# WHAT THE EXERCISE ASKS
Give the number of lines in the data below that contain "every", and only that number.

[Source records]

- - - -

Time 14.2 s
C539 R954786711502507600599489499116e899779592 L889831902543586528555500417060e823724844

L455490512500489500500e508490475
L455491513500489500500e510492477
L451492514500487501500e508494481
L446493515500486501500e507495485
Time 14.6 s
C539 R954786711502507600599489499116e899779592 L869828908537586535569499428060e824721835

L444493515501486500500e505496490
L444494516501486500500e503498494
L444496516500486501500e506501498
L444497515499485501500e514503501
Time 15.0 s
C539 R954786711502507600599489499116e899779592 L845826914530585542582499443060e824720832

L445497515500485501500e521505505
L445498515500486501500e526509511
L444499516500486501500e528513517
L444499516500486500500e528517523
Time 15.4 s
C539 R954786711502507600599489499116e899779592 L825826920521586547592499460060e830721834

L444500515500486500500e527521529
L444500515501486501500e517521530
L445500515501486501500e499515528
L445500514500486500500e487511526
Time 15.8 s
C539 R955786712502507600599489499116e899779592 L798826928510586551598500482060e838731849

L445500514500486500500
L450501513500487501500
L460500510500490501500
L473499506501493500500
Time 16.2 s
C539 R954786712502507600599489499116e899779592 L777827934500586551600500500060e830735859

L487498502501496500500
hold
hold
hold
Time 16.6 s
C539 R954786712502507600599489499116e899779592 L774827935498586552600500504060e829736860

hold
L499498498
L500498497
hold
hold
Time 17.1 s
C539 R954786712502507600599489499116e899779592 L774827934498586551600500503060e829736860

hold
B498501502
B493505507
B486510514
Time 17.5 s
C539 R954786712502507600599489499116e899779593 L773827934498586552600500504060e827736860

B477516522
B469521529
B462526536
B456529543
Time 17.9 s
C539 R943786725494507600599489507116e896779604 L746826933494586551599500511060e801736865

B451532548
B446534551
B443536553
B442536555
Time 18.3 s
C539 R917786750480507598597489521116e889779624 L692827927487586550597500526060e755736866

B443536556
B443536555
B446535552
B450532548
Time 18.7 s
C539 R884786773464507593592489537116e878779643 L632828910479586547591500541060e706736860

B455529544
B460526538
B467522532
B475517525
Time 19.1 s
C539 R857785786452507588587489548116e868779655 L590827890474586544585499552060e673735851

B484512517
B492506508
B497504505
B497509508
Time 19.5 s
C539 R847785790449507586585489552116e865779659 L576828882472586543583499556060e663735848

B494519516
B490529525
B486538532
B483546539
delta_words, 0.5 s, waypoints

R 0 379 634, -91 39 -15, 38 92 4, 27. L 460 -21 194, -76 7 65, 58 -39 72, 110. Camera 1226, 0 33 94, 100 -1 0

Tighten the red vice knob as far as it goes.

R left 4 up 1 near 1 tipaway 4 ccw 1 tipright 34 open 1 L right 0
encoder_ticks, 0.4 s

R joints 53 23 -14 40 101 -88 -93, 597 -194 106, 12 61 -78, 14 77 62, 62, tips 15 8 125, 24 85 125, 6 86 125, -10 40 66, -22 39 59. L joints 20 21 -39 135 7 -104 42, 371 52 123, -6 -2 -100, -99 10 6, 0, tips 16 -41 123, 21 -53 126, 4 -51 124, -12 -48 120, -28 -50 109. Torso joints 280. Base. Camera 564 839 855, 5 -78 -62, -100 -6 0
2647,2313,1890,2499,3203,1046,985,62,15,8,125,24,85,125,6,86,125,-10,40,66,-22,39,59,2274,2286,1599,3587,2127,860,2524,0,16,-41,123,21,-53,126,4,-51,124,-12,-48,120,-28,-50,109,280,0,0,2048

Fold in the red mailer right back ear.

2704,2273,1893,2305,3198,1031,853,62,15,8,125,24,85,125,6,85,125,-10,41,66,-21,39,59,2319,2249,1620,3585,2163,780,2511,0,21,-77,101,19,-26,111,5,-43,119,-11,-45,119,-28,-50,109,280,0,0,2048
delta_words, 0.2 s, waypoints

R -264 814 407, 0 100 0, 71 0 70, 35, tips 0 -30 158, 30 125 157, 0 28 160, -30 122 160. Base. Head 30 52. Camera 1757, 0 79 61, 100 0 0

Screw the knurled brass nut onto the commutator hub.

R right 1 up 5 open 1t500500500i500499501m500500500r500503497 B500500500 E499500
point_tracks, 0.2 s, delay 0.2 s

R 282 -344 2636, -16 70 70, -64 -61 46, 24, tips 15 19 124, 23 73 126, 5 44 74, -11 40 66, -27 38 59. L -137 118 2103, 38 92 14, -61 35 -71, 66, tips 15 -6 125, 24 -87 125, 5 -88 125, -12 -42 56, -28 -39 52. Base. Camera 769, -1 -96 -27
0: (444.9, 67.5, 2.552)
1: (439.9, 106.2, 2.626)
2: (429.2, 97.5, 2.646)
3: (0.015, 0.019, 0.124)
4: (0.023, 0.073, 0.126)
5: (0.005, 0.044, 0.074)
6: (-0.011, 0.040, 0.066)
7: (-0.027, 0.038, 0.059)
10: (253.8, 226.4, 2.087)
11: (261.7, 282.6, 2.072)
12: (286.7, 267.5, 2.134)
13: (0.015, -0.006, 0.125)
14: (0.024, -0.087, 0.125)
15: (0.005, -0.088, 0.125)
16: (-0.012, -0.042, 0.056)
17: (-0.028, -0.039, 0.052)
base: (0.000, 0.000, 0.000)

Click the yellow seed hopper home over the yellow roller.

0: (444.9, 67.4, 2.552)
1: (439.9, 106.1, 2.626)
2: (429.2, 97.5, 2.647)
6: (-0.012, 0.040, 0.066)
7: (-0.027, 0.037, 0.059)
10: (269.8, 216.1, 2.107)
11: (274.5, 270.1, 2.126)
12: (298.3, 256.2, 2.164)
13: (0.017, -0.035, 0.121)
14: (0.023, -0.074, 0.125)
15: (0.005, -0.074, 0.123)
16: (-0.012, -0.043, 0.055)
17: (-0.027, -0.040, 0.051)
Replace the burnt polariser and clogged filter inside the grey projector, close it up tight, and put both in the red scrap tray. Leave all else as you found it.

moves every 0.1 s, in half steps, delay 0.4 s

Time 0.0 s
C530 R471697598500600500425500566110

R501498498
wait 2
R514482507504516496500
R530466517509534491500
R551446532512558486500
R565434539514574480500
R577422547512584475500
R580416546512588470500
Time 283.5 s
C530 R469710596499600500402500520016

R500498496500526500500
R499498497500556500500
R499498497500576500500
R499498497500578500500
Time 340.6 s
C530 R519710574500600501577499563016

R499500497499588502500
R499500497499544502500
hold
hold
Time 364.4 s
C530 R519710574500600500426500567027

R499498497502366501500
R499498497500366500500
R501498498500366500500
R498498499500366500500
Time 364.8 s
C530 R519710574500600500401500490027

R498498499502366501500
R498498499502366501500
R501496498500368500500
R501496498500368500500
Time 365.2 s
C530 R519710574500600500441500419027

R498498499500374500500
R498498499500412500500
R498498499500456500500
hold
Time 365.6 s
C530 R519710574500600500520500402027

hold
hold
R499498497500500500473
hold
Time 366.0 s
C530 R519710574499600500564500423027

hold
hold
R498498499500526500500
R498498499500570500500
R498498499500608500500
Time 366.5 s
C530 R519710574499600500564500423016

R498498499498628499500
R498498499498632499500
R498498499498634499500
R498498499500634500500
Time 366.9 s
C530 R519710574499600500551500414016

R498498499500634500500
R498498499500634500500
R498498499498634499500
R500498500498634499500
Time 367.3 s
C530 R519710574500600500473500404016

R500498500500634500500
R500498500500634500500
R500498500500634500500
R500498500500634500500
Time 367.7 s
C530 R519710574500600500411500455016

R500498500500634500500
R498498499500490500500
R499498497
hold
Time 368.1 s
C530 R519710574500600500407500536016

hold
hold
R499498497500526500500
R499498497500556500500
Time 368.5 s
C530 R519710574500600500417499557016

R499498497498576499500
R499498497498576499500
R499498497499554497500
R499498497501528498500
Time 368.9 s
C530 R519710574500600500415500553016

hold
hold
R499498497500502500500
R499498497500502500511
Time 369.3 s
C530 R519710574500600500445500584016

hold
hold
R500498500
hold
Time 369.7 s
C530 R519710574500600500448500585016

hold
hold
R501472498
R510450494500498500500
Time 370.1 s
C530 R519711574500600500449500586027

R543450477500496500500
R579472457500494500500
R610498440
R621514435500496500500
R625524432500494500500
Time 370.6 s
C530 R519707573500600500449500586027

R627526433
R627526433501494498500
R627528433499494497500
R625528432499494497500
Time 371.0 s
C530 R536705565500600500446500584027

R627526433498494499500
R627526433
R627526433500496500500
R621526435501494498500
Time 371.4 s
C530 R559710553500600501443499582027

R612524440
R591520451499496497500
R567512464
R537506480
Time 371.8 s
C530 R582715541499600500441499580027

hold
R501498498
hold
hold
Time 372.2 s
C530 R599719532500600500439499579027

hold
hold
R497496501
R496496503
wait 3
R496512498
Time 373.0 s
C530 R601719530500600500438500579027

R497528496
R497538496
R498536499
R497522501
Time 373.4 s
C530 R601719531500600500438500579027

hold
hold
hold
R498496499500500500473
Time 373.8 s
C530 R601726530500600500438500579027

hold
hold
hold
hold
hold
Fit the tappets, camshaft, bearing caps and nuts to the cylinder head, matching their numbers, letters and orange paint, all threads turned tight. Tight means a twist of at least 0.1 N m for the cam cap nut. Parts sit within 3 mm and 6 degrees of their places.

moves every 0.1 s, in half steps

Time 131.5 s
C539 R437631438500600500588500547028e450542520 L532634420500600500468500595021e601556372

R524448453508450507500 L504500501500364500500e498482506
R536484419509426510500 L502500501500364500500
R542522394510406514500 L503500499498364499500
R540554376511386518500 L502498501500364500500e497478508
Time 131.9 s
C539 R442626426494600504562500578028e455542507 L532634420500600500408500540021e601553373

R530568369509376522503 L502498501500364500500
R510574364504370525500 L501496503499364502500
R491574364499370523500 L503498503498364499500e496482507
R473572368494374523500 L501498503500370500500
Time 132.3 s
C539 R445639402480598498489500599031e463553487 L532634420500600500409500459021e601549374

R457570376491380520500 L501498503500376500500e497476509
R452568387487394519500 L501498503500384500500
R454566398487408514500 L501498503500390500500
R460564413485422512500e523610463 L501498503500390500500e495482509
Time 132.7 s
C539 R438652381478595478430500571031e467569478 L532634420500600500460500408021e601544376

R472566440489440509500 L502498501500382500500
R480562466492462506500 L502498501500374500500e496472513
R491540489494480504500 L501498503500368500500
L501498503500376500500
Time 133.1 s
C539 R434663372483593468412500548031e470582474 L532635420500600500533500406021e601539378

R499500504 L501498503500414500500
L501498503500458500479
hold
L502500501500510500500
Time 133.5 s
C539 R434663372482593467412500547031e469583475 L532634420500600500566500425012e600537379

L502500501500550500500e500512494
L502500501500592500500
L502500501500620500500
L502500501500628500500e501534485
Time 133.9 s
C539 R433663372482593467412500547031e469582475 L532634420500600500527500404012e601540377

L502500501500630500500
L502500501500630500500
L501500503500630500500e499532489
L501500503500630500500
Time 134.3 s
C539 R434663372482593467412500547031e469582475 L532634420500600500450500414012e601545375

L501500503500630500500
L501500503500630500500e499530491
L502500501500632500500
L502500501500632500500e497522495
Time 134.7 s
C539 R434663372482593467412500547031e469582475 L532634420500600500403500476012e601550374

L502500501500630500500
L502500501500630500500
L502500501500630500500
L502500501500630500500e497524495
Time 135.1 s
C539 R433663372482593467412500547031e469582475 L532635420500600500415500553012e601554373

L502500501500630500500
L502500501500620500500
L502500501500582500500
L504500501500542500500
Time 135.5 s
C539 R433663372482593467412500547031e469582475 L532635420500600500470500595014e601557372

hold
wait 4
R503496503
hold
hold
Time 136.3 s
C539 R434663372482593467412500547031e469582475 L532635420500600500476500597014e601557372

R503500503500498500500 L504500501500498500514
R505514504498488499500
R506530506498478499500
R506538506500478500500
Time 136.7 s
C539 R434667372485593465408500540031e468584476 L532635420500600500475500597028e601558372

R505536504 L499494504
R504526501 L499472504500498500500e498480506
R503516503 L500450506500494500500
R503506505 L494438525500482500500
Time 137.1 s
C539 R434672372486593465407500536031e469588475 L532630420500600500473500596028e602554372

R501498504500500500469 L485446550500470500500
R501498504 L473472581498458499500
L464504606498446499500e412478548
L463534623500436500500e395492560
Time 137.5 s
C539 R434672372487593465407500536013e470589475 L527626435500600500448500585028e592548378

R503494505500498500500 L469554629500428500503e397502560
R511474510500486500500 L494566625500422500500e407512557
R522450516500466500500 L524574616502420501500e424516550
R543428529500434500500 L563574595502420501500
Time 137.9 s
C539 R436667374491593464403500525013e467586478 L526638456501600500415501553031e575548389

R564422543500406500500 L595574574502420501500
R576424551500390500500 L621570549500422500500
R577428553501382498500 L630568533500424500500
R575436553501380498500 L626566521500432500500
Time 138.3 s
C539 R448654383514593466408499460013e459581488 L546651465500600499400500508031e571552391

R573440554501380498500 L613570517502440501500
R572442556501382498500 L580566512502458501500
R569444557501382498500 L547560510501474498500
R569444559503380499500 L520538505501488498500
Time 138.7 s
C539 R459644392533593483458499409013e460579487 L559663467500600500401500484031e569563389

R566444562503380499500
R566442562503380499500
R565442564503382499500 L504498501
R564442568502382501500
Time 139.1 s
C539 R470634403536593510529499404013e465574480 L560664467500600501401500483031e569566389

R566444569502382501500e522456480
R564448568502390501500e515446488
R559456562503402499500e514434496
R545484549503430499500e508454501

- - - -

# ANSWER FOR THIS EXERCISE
2